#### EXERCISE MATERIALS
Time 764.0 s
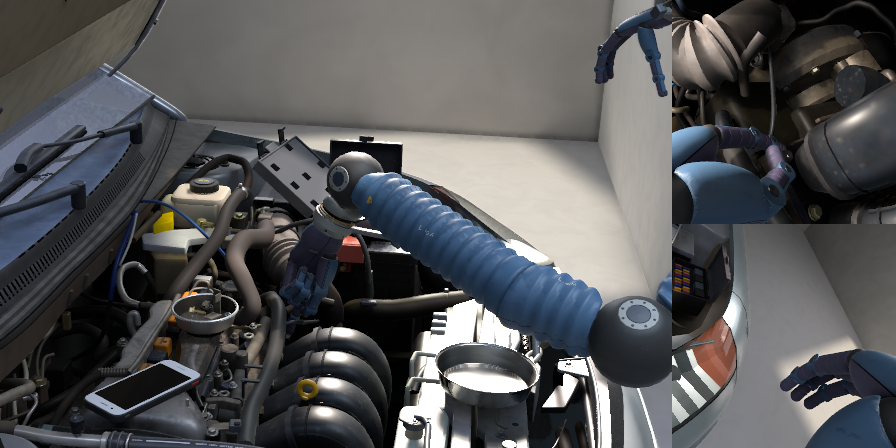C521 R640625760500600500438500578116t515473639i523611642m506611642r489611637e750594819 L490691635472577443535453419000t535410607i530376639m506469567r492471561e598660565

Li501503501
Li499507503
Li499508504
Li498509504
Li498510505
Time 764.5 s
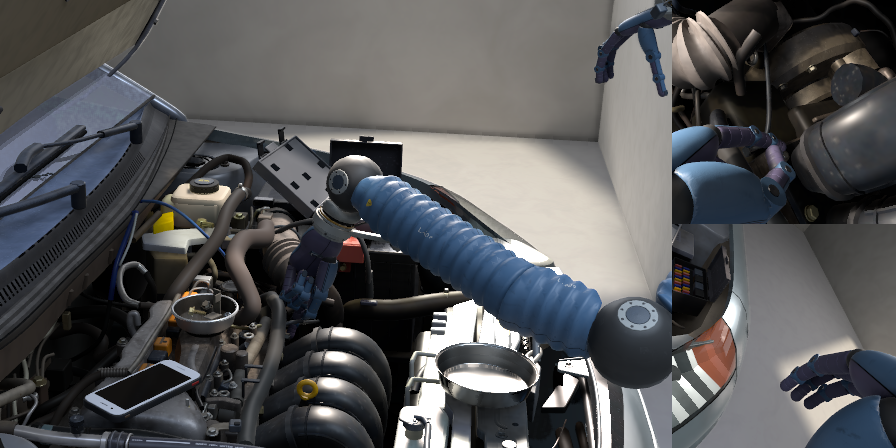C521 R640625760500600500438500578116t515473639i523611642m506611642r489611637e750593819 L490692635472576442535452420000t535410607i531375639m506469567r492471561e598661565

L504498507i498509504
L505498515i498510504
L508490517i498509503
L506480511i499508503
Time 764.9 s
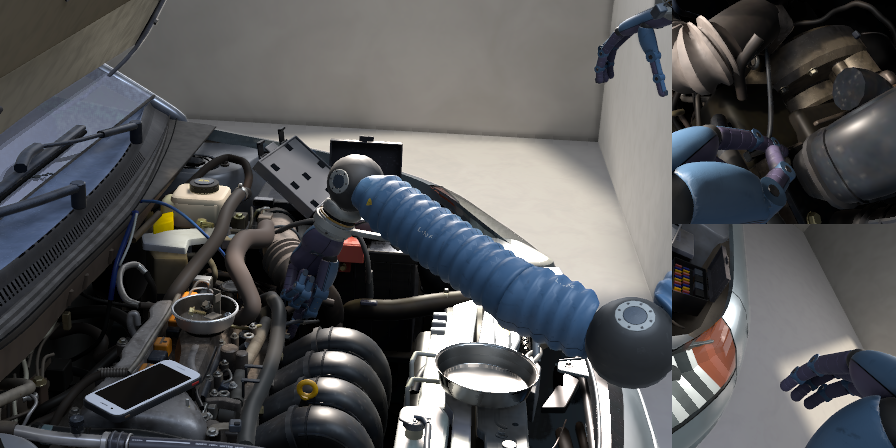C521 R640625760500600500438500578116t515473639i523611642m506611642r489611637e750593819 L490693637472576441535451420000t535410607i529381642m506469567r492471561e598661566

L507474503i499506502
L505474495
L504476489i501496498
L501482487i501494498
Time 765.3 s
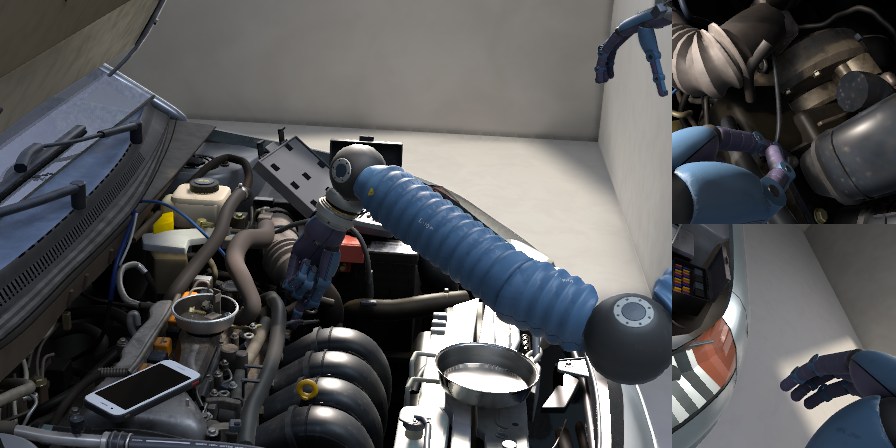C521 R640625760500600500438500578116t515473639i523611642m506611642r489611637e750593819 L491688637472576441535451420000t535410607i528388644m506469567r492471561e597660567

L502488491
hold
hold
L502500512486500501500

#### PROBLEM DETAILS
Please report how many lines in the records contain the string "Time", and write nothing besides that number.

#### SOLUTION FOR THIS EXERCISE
4